I checked my systems. I was still dead. I still had four minutes of air. Consider all readouts completely untrustworthy.

That said, I found the shaft down. There was something in the water behind me. I was no longer in the mood to play.

The Charliq mine would kill the Assembler Brain Box. There would be no jumping to another body. It would be dead.

At the time I didn’t regret attempting to kill it. I did regret missing it.

It was a good reminder that Charliq had to be tuned. It reacts differently in different environments.

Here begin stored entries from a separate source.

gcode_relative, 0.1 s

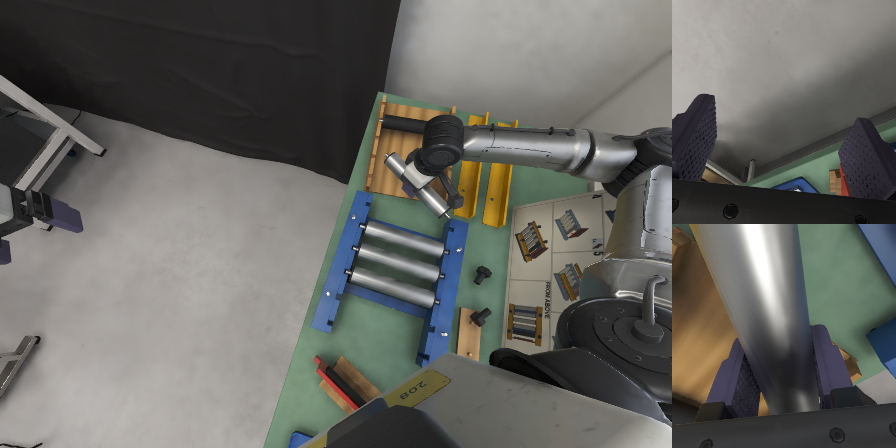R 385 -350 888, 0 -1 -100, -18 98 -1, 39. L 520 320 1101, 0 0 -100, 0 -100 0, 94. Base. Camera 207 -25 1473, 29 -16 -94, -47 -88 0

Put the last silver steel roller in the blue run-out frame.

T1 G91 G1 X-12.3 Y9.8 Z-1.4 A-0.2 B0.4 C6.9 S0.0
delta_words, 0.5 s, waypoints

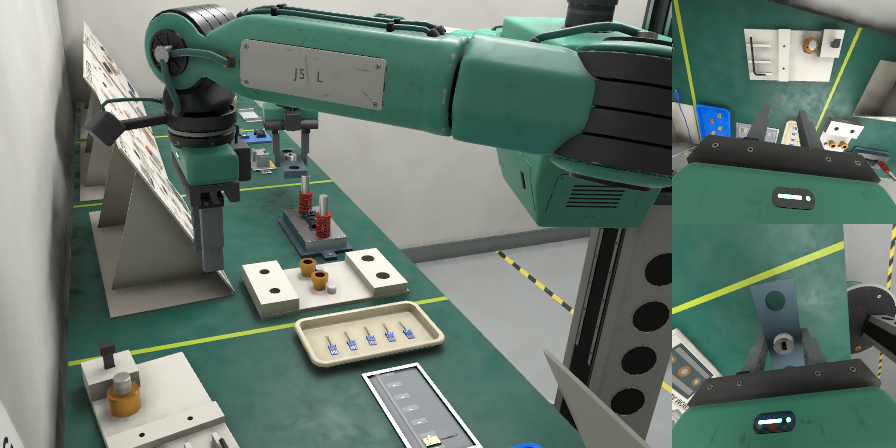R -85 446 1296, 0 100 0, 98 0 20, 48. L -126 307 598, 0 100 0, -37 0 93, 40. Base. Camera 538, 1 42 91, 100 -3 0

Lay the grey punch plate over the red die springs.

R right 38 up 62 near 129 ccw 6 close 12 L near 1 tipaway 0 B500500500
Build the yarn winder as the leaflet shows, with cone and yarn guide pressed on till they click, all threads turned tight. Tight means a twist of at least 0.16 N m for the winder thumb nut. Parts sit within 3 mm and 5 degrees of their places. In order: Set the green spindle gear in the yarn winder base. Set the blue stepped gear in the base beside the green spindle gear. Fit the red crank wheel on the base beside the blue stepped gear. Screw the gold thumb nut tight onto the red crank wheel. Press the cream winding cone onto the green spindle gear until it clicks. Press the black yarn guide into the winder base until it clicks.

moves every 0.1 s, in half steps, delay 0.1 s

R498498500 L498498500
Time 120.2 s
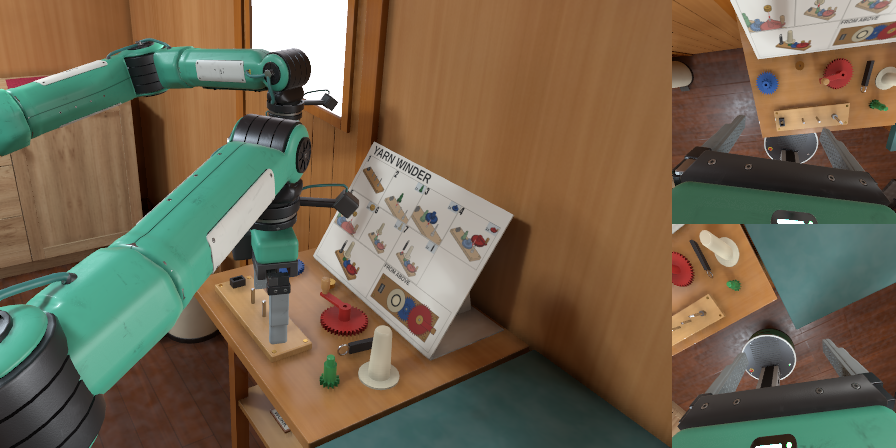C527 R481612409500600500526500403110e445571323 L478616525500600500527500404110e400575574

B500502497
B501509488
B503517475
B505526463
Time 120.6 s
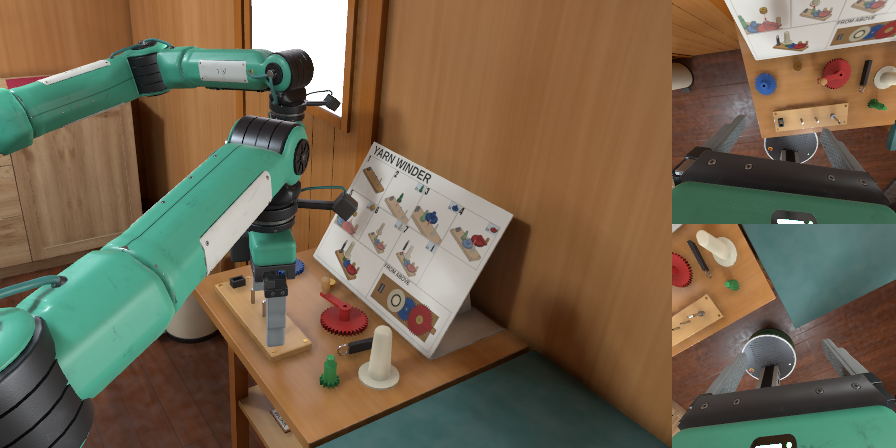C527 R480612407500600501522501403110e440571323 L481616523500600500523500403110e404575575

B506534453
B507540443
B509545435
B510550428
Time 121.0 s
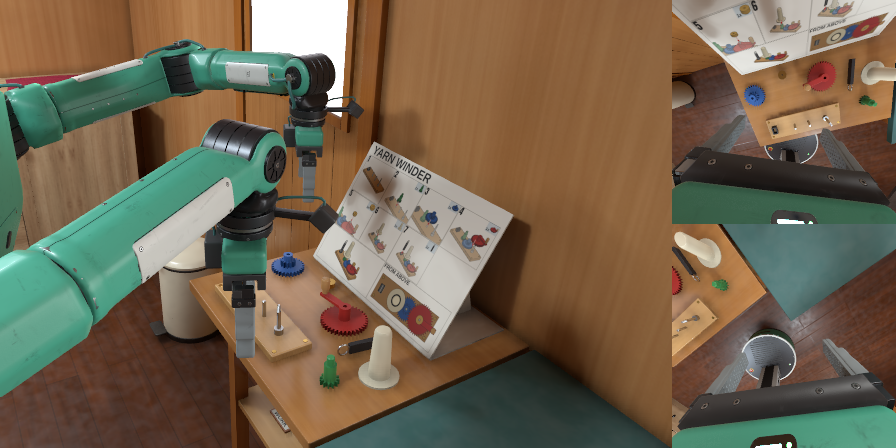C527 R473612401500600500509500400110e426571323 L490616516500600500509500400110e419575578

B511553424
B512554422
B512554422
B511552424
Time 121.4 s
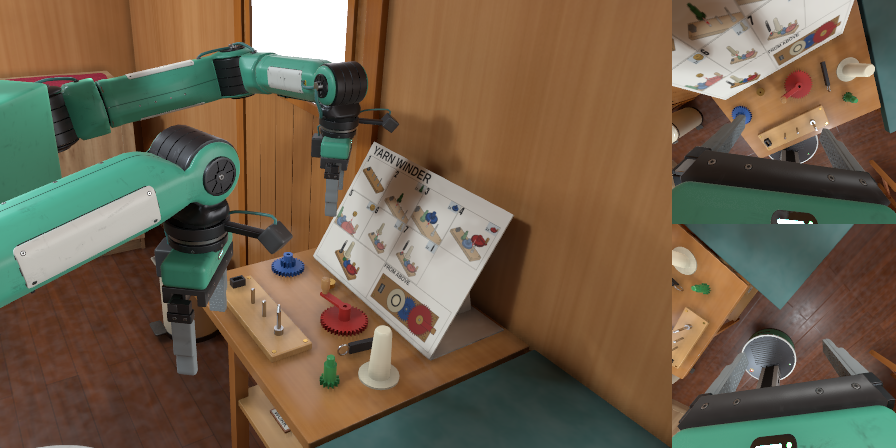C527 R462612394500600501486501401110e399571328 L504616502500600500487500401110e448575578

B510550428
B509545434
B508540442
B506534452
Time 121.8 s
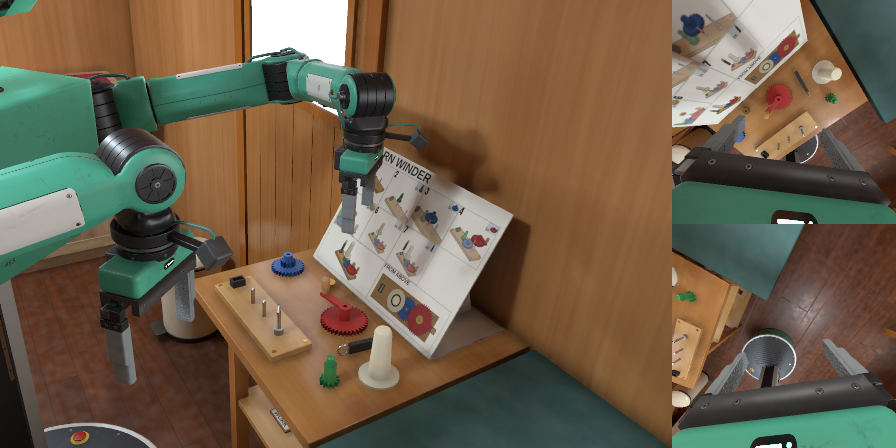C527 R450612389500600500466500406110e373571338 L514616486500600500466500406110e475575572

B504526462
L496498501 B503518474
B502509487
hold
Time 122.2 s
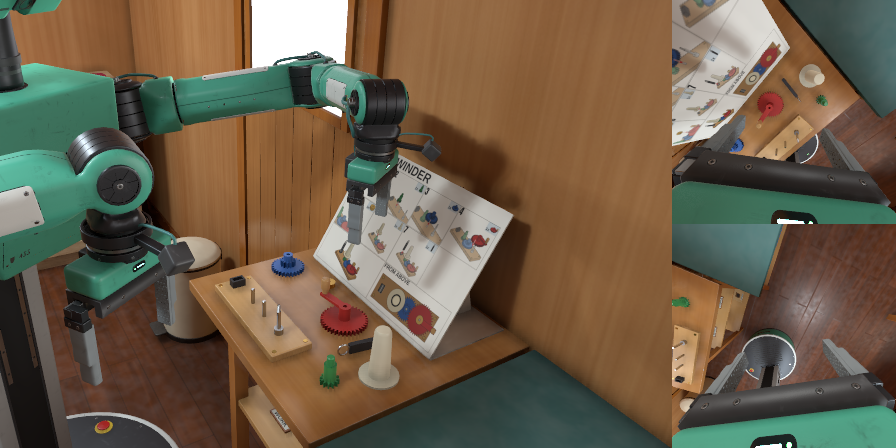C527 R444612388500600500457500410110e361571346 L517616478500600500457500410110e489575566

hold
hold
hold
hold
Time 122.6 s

I churned about and spotted the Assembler Brain Box. This one was a can of beans.

If it had gotten this far, why couldn’t it go further? I later was informed that this body had been pre-positioned here. Just getting it to this area had taken several attempts over what seemed a very long period of time.

Due to the nature of the fluid and the materials the Assembler had to work with, it could only go up. It couldn’t go down. As yet, it hadn’t been able to compel a zombie to go down this shaft.

I began to back down the angled shaft. It swam from the terrace and headed to the shaft’s start. I kept moving back until I had the being squarely in the mine’s sights. Then I triggered it.

I have never missed anything so cleanly. The charge hit the back wall, blowing the Assembler at me. Plasma shot up behind it. The next stop was being ejaculated into the building at Chicago and Avers.